Kineka Hull is a public health researcher with expertise in studying risk behaviors among adolescents and youth, sexuality and contraceptive use among African American Women, and working with diverse, underserved, vulnerable, and rural populations. She has led studies focusing on comprehensive sexual and reproductive health, pregnancy prevention, healthy communication, and COVID-19. Dr. Hull conducts her work through classroom-based and virtual interventions, focus groups, curricula development, program design and evaluation, and secondary data analysis.  

Since joining RTI in 2021, Dr.

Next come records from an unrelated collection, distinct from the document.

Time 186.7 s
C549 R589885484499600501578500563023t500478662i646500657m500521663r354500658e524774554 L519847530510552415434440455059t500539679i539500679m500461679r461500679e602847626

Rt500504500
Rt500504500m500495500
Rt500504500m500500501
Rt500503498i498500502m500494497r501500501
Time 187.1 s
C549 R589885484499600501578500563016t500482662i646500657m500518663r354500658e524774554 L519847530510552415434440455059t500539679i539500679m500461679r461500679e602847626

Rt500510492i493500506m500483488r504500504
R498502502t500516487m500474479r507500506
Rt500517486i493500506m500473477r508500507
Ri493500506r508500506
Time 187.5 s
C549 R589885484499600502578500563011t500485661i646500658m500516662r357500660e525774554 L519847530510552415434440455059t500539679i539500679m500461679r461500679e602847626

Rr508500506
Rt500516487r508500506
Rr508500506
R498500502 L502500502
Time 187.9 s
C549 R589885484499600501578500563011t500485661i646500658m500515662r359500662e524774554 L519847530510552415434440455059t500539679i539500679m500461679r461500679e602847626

Hull has been a part of a team to evaluate healthcare disparities and health service deliveries among adolescents and young adults. She also provides training and offers technical expertise for projects supporting adolescent pregnancy prevention programs. In addition, Dr. Hull is part of a team that develops and implements a youth-centered social media campaign that promotes goal setting, healthy relationships, and healthy decision-making and develops and provides educational activities and resources for youth-serving professionals. Dr. Hull also moderates focus groups on determining African American women's contraceptive preferences.

Before joining RTI, Dr. Hull served as principal investigator for a North Carolina Department of Health and Human Services Teen Pregnancy Prevention Initiative funded project that organized 13 youth-serving stakeholders and provided county-wide sexual health education to sixth to ninth graders. This project reduced the county's teen pregnancy rate from third to 10th in the State over a four-year time frame. She was awarded the 2018 Lisa Clarke Bridge Builder Award for her work based on impact, establishing communication between multiple health-serving agencies, health disparity reduction, moving best practices from theory to action, and increasing advocacy for women, children, and families. Dr. Hull also led a Historically Black Colleges and Universities (HBCU) community-based intervention to increase the diversity of COVID-19 contact tracers. Her project trained and employed 32 diverse, culturally competent, and responsive contact tracers and health coaches to assist with the North Carolina COVID-19 response.

Dr. Hull has over 20 years of experience teaching in higher education and still serves as an adjunct faculty member at Winston-Salem State University and Walden University. She is a member of the American Association of Sexuality Educators, Counselors and Therapists, the American Evaluation Association, the American Public Health Association, the Association of University Programs in Health Administration, the Council of State and Territorial Epidemiologists, and the Society for College and University Planning.